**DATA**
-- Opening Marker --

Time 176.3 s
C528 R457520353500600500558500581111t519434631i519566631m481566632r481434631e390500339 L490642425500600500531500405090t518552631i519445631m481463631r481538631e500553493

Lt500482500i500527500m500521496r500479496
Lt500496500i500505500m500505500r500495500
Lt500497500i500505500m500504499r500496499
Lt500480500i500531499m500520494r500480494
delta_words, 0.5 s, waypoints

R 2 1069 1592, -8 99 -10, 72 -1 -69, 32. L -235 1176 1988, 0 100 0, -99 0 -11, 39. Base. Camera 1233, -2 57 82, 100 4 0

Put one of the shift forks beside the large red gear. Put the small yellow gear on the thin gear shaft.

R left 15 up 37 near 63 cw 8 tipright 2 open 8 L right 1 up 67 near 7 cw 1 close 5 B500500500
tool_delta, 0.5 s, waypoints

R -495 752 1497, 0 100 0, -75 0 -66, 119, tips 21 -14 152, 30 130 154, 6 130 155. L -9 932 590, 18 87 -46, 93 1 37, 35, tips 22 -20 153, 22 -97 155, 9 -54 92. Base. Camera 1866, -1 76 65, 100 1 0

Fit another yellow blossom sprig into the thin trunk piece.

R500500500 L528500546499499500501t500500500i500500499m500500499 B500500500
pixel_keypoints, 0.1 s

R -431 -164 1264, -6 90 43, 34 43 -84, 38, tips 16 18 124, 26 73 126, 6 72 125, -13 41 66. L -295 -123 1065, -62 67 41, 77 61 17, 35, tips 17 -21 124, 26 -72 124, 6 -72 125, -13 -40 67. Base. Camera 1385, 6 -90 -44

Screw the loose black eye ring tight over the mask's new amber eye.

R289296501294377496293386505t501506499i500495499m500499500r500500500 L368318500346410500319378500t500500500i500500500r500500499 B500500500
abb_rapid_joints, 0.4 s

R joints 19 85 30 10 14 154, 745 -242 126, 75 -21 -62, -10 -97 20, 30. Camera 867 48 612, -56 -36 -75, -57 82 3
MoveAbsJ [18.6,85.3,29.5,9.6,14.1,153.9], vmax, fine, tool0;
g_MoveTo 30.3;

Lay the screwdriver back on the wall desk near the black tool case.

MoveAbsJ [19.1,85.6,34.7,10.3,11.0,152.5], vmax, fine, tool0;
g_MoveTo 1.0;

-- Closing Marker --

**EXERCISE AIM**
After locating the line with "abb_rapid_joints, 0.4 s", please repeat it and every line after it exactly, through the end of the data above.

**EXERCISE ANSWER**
abb_rapid_joints, 0.4 s

R joints 19 85 30 10 14 154, 745 -242 126, 75 -21 -62, -10 -97 20, 30. Camera 867 48 612, -56 -36 -75, -57 82 3
MoveAbsJ [18.6,85.3,29.5,9.6,14.1,153.9], vmax, fine, tool0;
g_MoveTo 30.3;

Lay the screwdriver back on the wall desk near the black tool case.

MoveAbsJ [19.1,85.6,34.7,10.3,11.0,152.5], vmax, fine, tool0;
g_MoveTo 1.0;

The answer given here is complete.